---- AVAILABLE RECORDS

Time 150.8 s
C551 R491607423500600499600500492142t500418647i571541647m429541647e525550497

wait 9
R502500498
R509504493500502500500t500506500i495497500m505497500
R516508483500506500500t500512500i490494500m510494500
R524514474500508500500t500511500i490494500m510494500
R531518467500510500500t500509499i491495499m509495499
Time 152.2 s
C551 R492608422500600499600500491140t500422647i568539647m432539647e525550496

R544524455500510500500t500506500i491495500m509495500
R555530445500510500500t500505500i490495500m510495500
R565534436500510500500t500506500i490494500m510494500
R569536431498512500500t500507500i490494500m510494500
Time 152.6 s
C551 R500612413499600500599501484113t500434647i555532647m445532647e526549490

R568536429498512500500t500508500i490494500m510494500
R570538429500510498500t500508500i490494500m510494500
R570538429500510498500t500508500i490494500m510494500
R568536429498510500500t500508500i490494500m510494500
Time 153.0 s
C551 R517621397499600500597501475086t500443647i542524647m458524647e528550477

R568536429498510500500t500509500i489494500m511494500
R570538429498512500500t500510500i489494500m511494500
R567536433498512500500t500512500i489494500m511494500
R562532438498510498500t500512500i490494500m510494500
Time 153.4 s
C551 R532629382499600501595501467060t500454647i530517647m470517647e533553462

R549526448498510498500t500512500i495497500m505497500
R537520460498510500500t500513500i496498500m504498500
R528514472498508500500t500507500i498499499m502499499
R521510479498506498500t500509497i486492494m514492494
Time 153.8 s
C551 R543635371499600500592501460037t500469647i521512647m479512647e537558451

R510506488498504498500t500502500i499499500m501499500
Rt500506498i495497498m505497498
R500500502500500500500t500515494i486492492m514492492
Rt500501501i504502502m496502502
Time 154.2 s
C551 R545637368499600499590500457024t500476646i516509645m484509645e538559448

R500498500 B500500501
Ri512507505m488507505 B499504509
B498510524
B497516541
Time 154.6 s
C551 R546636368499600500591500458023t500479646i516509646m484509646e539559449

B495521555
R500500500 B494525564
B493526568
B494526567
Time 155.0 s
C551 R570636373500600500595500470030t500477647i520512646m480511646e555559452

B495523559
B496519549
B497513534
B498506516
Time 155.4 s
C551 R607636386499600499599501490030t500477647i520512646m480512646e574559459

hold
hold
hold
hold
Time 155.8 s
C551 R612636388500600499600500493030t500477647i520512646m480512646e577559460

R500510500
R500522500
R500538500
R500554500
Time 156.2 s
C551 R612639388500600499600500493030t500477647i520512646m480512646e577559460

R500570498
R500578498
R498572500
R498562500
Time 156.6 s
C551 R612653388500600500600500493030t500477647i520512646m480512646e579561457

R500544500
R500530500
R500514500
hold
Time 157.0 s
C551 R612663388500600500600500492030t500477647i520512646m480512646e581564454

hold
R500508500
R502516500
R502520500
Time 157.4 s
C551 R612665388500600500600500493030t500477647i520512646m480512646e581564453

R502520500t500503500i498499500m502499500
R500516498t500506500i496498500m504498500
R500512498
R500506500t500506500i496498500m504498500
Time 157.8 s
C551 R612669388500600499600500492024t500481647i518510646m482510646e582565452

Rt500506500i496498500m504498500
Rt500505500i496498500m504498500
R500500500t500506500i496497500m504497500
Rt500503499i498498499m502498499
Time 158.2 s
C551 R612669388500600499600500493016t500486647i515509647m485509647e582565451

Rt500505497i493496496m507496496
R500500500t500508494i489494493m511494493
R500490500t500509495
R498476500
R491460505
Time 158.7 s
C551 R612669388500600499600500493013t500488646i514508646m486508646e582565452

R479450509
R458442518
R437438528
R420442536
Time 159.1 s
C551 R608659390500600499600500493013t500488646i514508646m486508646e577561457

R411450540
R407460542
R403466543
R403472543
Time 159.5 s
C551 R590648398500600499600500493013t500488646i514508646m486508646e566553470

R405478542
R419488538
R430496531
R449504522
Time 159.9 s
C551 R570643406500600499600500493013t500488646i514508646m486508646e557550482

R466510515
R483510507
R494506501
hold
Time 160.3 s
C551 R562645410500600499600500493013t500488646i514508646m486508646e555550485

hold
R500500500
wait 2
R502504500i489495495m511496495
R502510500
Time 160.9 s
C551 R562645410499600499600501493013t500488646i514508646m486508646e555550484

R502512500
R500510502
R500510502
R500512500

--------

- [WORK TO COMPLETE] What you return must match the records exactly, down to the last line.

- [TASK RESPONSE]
Time 150.8 s
C551 R491607423500600499600500492142t500418647i571541647m429541647e525550497

wait 9
R502500498
R509504493500502500500t500506500i495497500m505497500
R516508483500506500500t500512500i490494500m510494500
R524514474500508500500t500511500i490494500m510494500
R531518467500510500500t500509499i491495499m509495499
Time 152.2 s
C551 R492608422500600499600500491140t500422647i568539647m432539647e525550496

R544524455500510500500t500506500i491495500m509495500
R555530445500510500500t500505500i490495500m510495500
R565534436500510500500t500506500i490494500m510494500
R569536431498512500500t500507500i490494500m510494500
Time 152.6 s
C551 R500612413499600500599501484113t500434647i555532647m445532647e526549490

R568536429498512500500t500508500i490494500m510494500
R570538429500510498500t500508500i490494500m510494500
R570538429500510498500t500508500i490494500m510494500
R568536429498510500500t500508500i490494500m510494500
Time 153.0 s
C551 R517621397499600500597501475086t500443647i542524647m458524647e528550477

R568536429498510500500t500509500i489494500m511494500
R570538429498512500500t500510500i489494500m511494500
R567536433498512500500t500512500i489494500m511494500
R562532438498510498500t500512500i490494500m510494500
Time 153.4 s
C551 R532629382499600501595501467060t500454647i530517647m470517647e533553462

R549526448498510498500t500512500i495497500m505497500
R537520460498510500500t500513500i496498500m504498500
R528514472498508500500t500507500i498499499m502499499
R521510479498506498500t500509497i486492494m514492494
Time 153.8 s
C551 R543635371499600500592501460037t500469647i521512647m479512647e537558451

R510506488498504498500t500502500i499499500m501499500
Rt500506498i495497498m505497498
R500500502500500500500t500515494i486492492m514492492
Rt500501501i504502502m496502502
Time 154.2 s
C551 R545637368499600499590500457024t500476646i516509645m484509645e538559448

R500498500 B500500501
Ri512507505m488507505 B499504509
B498510524
B497516541
Time 154.6 s
C551 R546636368499600500591500458023t500479646i516509646m484509646e539559449

B495521555
R500500500 B494525564
B493526568
B494526567
Time 155.0 s
C551 R570636373500600500595500470030t500477647i520512646m480511646e555559452

B495523559
B496519549
B497513534
B498506516
Time 155.4 s
C551 R607636386499600499599501490030t500477647i520512646m480512646e574559459

hold
hold
hold
hold
Time 155.8 s
C551 R612636388500600499600500493030t500477647i520512646m480512646e577559460

R500510500
R500522500
R500538500
R500554500
Time 156.2 s
C551 R612639388500600499600500493030t500477647i520512646m480512646e577559460

R500570498
R500578498
R498572500
R498562500
Time 156.6 s
C551 R612653388500600500600500493030t500477647i520512646m480512646e579561457

R500544500
R500530500
R500514500
hold
Time 157.0 s
C551 R612663388500600500600500492030t500477647i520512646m480512646e581564454

hold
R500508500
R502516500
R502520500
Time 157.4 s
C551 R612665388500600500600500493030t500477647i520512646m480512646e581564453

R502520500t500503500i498499500m502499500
R500516498t500506500i496498500m504498500
R500512498
R500506500t500506500i496498500m504498500
Time 157.8 s
C551 R612669388500600499600500492024t500481647i518510646m482510646e582565452

Rt500506500i496498500m504498500
Rt500505500i496498500m504498500
R500500500t500506500i496497500m504497500
Rt500503499i498498499m502498499
Time 158.2 s
C551 R612669388500600499600500493016t500486647i515509647m485509647e582565451

Rt500505497i493496496m507496496
R500500500t500508494i489494493m511494493
R500490500t500509495
R498476500
R491460505
Time 158.7 s
C551 R612669388500600499600500493013t500488646i514508646m486508646e582565452

R479450509
R458442518
R437438528
R420442536
Time 159.1 s
C551 R608659390500600499600500493013t500488646i514508646m486508646e577561457

R411450540
R407460542
R403466543
R403472543
Time 159.5 s
C551 R590648398500600499600500493013t500488646i514508646m486508646e566553470

R405478542
R419488538
R430496531
R449504522
Time 159.9 s
C551 R570643406500600499600500493013t500488646i514508646m486508646e557550482

R466510515
R483510507
R494506501
hold
Time 160.3 s
C551 R562645410500600499600500493013t500488646i514508646m486508646e555550485

hold
R500500500
wait 2
R502504500i489495495m511496495
R502510500
Time 160.9 s
C551 R562645410499600499600501493013t500488646i514508646m486508646e555550484

R502512500
R500510502
R500510502
R500512500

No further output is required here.